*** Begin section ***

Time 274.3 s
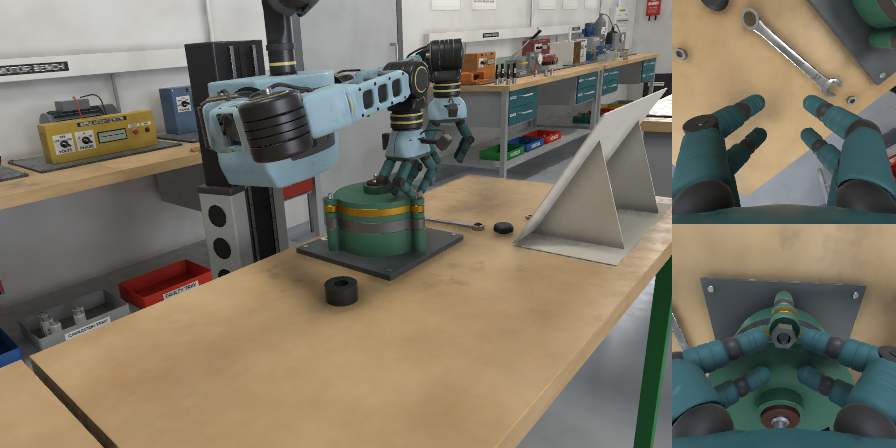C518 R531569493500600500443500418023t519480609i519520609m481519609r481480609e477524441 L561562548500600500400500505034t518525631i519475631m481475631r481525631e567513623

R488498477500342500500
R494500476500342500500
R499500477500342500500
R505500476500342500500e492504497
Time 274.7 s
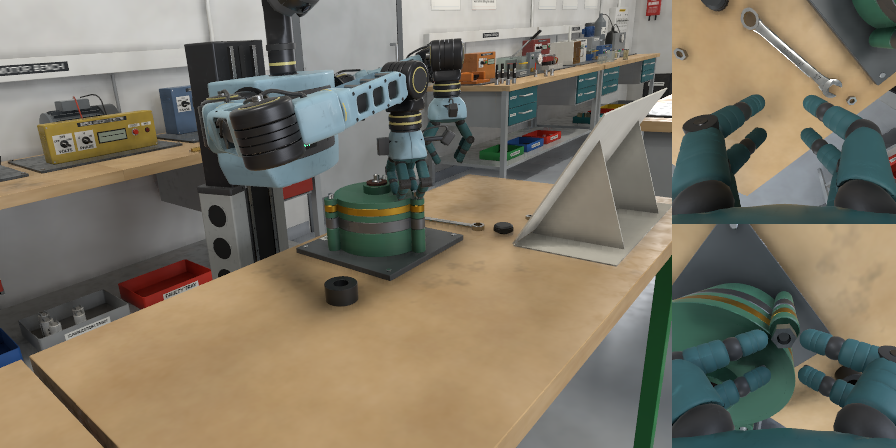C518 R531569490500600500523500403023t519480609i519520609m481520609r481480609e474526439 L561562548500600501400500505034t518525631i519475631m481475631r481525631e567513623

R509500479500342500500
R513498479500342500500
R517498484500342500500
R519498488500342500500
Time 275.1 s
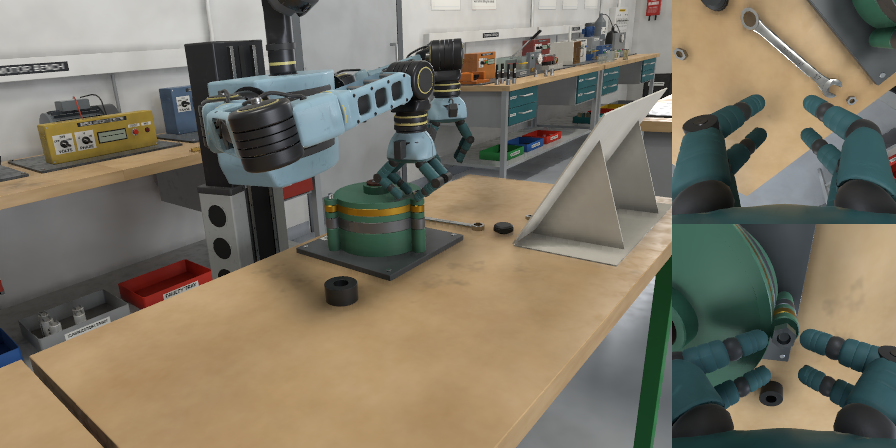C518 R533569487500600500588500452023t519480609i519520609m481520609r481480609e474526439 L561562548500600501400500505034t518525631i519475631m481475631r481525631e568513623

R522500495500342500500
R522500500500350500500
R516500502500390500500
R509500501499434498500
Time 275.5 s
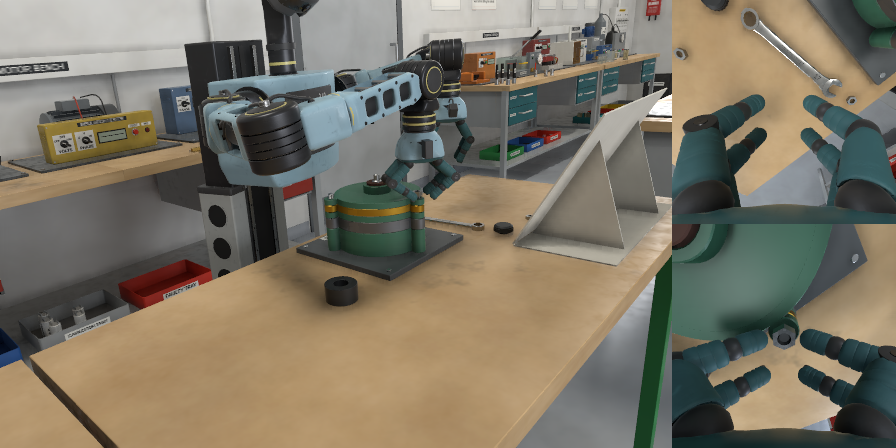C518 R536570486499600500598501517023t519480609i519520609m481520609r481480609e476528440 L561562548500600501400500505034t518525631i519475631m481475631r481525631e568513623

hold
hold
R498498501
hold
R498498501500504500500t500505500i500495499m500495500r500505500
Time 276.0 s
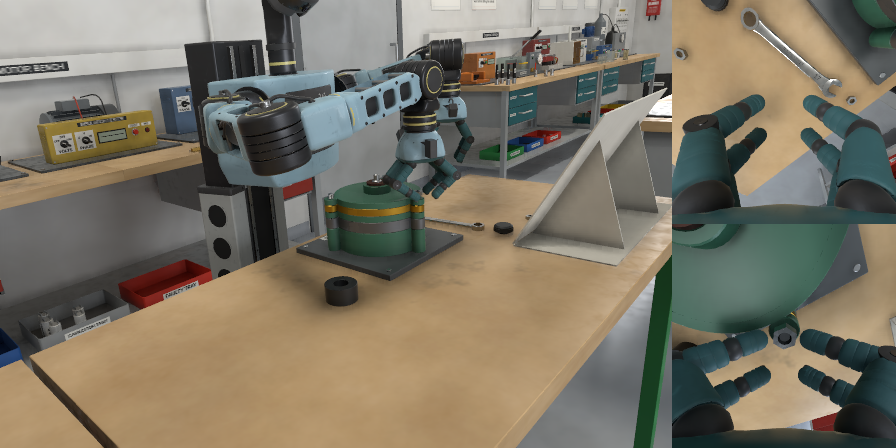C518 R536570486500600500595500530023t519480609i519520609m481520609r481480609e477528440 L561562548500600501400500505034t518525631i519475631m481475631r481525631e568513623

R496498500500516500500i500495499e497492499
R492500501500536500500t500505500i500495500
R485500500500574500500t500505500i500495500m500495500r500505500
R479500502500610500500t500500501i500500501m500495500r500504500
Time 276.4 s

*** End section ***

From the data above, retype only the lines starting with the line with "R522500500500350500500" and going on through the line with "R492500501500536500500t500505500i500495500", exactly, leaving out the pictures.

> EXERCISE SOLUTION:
R522500500500350500500
R516500502500390500500
R509500501499434498500
Time 275.5 s
C518 R536570486499600500598501517023t519480609i519520609m481520609r481480609e476528440 L561562548500600501400500505034t518525631i519475631m481475631r481525631e568513623

hold
hold
R498498501
hold
R498498501500504500500t500505500i500495499m500495500r500505500
Time 276.0 s
C518 R536570486500600500595500530023t519480609i519520609m481520609r481480609e477528440 L561562548500600501400500505034t518525631i519475631m481475631r481525631e568513623

R496498500500516500500i500495499e497492499
R492500501500536500500t500505500i500495500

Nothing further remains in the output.